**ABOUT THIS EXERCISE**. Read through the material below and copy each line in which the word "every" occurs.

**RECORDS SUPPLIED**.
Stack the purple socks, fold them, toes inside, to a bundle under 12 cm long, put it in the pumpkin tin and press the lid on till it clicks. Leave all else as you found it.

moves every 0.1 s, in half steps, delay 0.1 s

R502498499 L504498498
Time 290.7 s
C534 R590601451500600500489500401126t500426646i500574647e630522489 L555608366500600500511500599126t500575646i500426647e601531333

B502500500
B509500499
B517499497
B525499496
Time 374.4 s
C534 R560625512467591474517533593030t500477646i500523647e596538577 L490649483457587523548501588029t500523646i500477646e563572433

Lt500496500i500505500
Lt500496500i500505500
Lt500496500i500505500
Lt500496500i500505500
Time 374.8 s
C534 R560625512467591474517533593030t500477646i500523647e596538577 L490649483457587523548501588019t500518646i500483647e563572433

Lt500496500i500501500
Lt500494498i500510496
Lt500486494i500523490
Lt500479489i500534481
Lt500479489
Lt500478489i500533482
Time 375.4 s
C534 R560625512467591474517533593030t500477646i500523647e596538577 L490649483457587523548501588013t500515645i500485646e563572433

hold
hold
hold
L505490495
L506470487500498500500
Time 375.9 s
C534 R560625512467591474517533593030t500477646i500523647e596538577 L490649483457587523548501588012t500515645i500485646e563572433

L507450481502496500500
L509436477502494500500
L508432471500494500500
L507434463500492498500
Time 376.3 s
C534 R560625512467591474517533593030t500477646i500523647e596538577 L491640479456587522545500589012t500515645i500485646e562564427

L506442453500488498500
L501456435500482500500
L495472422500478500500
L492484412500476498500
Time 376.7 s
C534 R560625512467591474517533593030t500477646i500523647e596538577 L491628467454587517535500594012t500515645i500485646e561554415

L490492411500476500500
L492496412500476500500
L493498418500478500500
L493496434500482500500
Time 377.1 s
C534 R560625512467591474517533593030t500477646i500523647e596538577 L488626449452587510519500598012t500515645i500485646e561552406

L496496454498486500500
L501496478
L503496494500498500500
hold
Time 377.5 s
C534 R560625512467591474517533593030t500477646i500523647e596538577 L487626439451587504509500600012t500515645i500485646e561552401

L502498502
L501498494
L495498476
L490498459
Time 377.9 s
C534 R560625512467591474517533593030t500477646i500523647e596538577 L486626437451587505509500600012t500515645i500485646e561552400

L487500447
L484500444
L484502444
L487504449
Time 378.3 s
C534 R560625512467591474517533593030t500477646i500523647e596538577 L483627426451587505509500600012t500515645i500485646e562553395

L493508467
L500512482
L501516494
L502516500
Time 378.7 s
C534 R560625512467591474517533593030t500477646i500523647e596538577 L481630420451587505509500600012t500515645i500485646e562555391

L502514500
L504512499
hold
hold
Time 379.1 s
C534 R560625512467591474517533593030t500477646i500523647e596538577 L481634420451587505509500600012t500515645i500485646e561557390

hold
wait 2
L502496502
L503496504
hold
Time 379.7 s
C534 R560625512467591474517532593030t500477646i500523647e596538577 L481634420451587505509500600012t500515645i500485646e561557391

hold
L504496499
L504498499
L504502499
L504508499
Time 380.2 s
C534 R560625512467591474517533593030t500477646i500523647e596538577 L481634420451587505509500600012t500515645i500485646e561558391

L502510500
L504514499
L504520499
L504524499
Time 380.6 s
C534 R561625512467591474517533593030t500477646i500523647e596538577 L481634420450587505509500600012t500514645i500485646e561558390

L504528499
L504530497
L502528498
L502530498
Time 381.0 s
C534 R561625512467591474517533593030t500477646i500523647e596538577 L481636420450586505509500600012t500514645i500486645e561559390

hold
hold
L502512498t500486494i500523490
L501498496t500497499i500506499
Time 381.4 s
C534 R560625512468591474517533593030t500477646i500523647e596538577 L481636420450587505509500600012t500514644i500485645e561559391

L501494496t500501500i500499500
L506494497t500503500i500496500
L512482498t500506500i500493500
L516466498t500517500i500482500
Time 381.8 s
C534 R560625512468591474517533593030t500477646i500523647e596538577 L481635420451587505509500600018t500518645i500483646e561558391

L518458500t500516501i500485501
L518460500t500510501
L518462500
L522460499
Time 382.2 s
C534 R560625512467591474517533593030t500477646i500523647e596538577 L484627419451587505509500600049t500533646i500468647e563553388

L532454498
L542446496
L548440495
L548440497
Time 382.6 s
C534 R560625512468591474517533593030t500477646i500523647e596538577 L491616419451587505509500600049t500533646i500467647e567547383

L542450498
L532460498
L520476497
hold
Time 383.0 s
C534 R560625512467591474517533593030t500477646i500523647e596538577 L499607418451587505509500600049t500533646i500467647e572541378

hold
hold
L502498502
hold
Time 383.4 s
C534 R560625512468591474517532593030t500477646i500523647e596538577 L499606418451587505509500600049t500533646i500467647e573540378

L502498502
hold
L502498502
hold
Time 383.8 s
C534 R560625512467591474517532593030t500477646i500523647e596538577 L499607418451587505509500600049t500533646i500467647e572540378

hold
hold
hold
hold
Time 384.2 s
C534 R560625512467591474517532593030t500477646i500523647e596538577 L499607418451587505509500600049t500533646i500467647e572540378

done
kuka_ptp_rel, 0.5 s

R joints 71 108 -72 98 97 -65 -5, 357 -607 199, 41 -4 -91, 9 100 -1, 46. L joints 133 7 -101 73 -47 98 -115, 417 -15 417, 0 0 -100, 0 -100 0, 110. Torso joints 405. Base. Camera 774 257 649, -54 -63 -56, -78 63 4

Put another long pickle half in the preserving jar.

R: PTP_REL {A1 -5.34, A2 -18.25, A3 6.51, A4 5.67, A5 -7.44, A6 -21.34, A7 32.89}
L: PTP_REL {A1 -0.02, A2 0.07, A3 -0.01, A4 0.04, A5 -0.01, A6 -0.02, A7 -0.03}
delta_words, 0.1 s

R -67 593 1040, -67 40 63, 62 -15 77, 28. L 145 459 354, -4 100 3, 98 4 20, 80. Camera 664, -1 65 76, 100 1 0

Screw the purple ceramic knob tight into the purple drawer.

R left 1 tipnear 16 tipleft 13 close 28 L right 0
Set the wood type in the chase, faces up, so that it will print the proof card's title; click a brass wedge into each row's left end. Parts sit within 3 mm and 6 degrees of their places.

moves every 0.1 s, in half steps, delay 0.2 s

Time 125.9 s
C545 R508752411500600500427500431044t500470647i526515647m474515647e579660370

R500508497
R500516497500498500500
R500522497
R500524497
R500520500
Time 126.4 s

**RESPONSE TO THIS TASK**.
moves every 0.1 s, in half steps, delay 0.1 s
moves every 0.1 s, in half steps, delay 0.2 s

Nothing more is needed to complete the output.